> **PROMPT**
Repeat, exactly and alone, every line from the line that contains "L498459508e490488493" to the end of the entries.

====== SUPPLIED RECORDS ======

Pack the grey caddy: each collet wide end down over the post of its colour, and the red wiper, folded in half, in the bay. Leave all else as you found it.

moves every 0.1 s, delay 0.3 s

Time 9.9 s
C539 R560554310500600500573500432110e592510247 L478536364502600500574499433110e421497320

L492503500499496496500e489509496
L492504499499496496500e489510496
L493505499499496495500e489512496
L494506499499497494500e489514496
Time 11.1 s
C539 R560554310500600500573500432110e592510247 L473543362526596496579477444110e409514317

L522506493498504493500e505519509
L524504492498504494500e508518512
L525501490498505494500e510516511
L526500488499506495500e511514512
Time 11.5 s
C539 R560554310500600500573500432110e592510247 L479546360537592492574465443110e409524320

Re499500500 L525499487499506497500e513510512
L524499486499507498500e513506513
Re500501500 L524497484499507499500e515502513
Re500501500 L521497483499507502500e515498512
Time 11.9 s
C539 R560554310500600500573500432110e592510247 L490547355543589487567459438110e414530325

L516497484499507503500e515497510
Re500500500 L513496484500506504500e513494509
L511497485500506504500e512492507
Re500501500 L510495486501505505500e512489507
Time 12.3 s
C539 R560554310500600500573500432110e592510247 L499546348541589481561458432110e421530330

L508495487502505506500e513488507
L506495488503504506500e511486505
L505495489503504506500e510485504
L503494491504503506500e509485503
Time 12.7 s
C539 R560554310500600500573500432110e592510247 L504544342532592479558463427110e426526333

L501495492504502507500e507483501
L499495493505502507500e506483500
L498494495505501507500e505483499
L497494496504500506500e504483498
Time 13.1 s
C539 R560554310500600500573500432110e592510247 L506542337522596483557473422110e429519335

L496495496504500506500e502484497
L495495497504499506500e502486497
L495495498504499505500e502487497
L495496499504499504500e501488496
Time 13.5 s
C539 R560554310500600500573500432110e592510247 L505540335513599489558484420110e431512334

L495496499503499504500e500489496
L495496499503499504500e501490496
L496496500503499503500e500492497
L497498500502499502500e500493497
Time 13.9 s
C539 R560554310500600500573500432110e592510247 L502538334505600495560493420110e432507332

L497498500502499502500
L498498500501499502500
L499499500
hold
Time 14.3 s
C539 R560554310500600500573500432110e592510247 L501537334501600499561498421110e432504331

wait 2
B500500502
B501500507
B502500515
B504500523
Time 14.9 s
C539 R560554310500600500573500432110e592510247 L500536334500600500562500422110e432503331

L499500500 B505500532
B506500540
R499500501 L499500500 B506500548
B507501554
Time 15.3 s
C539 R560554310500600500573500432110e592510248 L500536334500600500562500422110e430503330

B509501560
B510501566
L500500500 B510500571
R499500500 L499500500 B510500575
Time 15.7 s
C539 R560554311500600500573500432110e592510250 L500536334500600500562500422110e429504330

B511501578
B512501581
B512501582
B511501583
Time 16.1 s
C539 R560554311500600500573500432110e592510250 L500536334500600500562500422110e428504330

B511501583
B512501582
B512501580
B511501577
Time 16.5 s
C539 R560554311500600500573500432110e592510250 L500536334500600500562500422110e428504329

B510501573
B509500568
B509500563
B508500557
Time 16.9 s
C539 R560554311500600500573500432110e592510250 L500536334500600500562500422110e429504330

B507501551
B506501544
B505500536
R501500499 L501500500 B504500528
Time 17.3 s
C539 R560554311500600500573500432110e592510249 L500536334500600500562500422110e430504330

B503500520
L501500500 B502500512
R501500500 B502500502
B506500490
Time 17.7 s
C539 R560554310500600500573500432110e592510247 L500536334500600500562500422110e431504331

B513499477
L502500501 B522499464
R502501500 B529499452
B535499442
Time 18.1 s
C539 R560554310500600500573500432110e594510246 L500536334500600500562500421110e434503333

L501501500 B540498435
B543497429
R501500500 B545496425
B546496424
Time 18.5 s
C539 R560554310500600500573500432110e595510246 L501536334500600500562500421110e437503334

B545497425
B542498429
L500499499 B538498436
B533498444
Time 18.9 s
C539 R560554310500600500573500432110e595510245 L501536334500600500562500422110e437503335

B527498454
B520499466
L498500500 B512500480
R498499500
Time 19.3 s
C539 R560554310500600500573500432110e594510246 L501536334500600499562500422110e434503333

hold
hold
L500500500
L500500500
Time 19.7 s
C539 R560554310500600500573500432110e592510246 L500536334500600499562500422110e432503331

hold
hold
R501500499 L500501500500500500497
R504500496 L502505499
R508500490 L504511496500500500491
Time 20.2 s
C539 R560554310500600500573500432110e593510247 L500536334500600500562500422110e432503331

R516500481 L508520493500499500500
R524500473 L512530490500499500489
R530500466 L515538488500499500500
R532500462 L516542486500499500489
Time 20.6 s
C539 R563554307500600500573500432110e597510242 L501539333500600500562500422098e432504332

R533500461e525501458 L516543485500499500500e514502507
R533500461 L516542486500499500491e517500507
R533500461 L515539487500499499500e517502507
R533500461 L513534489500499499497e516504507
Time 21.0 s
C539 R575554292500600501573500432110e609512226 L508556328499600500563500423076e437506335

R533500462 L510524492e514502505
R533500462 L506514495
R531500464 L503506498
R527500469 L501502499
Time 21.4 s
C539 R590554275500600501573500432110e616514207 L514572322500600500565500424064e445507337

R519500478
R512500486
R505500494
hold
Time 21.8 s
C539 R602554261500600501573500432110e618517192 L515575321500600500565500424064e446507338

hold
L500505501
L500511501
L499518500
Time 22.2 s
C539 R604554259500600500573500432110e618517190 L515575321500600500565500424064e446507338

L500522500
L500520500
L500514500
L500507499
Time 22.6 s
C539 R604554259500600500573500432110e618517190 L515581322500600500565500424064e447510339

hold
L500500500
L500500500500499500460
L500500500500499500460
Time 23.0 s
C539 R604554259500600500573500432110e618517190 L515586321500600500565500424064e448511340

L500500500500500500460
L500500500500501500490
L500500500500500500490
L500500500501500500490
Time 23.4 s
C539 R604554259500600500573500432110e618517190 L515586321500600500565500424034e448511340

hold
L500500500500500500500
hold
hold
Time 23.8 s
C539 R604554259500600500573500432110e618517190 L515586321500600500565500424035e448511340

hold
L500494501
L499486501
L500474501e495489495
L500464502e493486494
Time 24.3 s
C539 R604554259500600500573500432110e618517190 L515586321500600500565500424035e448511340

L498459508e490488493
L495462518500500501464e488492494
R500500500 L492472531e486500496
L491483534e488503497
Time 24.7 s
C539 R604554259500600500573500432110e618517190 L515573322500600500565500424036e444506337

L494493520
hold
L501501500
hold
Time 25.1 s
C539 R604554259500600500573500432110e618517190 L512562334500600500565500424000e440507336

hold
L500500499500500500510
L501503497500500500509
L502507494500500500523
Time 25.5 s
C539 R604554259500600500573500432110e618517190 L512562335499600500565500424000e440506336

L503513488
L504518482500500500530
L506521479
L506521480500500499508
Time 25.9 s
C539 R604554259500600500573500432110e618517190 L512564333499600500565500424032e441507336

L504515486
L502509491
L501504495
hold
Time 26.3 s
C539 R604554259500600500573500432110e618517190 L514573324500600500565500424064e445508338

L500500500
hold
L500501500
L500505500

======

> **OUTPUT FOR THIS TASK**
L498459508e490488493
L495462518500500501464e488492494
R500500500 L492472531e486500496
L491483534e488503497
Time 24.7 s
C539 R604554259500600500573500432110e618517190 L515573322500600500565500424036e444506337

L494493520
hold
L501501500
hold
Time 25.1 s
C539 R604554259500600500573500432110e618517190 L512562334500600500565500424000e440507336

hold
L500500499500500500510
L501503497500500500509
L502507494500500500523
Time 25.5 s
C539 R604554259500600500573500432110e618517190 L512562335499600500565500424000e440506336

L503513488
L504518482500500500530
L506521479
L506521480500500499508
Time 25.9 s
C539 R604554259500600500573500432110e618517190 L512564333499600500565500424032e441507336

L504515486
L502509491
L501504495
hold
Time 26.3 s
C539 R604554259500600500573500432110e618517190 L514573324500600500565500424064e445508338

L500500500
hold
L500501500
L500505500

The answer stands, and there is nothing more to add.